Market watchman Sebi suspended an uncontrolled judgment against Reliance Industries Ltd more than 13 years ago on a matter related to the allegedly false disclosure of diluted earnings per share in its financial results.
Sebi decided not to impose a penalty for the alleged violations for two main reasons, including that the change in the law, which made incorrect disclosure of information by a publicly traded company punishable, is expected to come into force in March 2019.
The regulator also mentioned its pending appeal to the Supreme Court against an order from the Securities Appellate Tribunal (SAT).
The quarterly financial statements that Reliance Industries Ltd had submitted to NSE for six consecutive quarters from June 2007 to September 2008 contained the same figures for basic and diluted earnings per share (EPS), according to Sebi, even though there were stock option warrants.
On April 12, 2007, RIL had issued 12 crore warrants to its promoters, which were convertible within 18 months with an exercise price of 1,402 rupees per warrant and entitle their holders to subscribe for a corresponding number of shares.
On October 3, 2008, the company’s board of directors allocated 12 Crores shares of 10 rupees each to the beneficiaries following the exercise of warrants.
In a 39-page order dated Sept. 20, Sebi said the change in relation to providing false, inaccurate or incomplete information, documents, books, returns or reports will be made punishable under the provisions of Section 23A of the 1956 SCR Act , by the Finance Act 2018 with effect from March 8, 2019 only came into force with prospective effect.
SCRA refers to the Securities Contracts (Regulation) Act.
In addition, Sebis Adjudicating Officer Biju S mentioned the SAT regulation issued in May of this year, which ruled that failure to comply with the listing agreement under Clause 36 will result in a penalty under Section 23A (a) of the SCRA rather than Section 23E of the Law.

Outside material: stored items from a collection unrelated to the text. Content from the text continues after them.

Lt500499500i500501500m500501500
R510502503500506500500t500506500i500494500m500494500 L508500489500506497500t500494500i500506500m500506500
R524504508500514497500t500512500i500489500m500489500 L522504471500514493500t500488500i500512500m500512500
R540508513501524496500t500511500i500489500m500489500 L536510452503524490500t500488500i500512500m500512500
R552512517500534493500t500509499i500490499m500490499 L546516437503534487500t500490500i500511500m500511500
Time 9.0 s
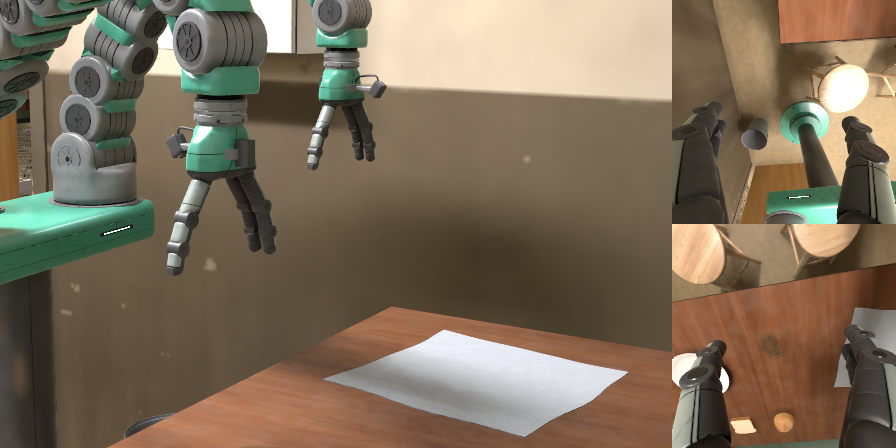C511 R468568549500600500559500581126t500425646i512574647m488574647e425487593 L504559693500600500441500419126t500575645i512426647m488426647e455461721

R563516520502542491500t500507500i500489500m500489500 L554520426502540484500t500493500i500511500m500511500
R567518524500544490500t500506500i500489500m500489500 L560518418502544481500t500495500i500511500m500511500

Sebi appealed the matter to the Supreme Court, but the court did not grant a stay.
Against this background, Biju takes the view that “in the present adjudication proceedings, no punishment within the meaning of the aforementioned provisions is justified.

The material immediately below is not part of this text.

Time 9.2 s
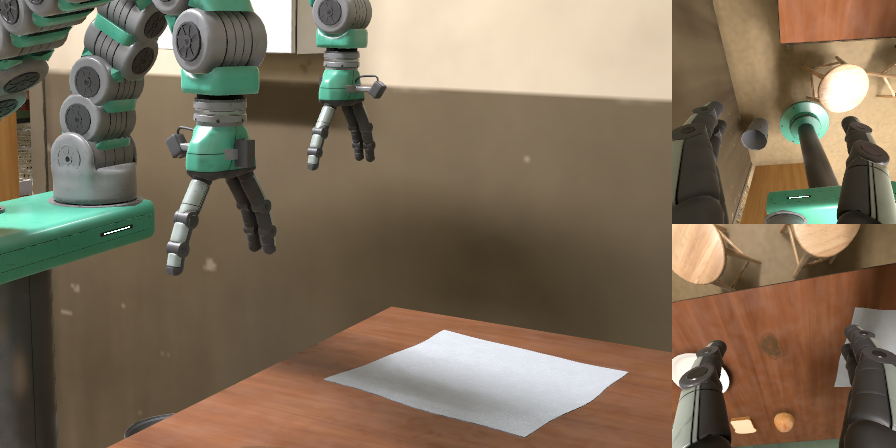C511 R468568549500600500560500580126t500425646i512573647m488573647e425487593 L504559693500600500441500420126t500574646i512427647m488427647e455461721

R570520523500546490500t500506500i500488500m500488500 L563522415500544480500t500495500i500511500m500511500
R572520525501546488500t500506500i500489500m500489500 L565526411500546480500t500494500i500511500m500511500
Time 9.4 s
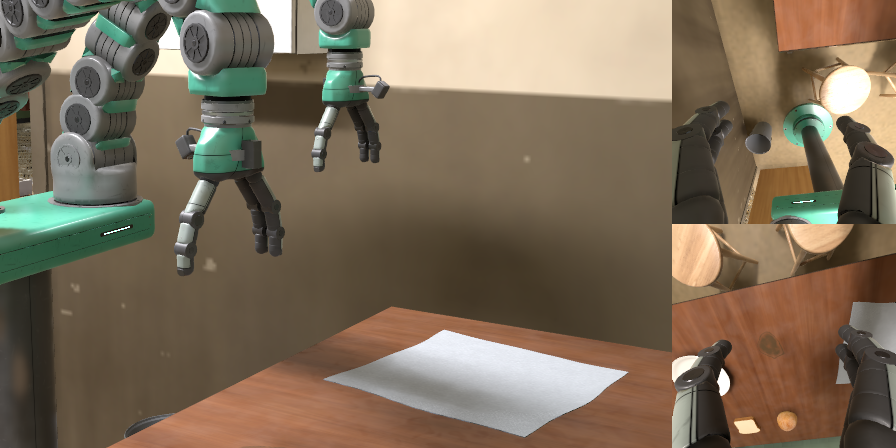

As part of the listing agreement, companies are obliged to disclose both the undiluted and the diluted EPS in the quarterly financial statements submitted to the stock exchanges. This financial information must be prepared and disclosed in accordance with all accounting standards.
According to Sebi’s order, RIL has alleged, among other things, that even if it is assumed (without admitting) that the calculated diluted EPS is incorrect, the difference between the diluted EPS calculated by the regulator and the company is very negligible and that the difference was on the order of 0.45 percent to 3.71 percent.
“In this regard, I note that the notice (RIL) in its financial statements between June 30, 2007 and June 30, 2007 in terms of earnings per share, when in fact it was not,” says the order.
In the May resolution, SAT had determined that Section 23E had nothing to do with the violation of the provisions of the listing agreement, in particular Section 36.
“Section 23E applies when a company does not meet or violates the conditions or grounds for listing / delisting. Section 23E relates to the conditions imposed on a company in applying for its shares to be listed on the stock exchange.
“Section 23E must be read under Rule 19 of the SCR Rules, which sets certain requirements for the listing of securities. In addition, Rule 19A provides requirements for a company to continuously maintain the listing requirements, ”it said.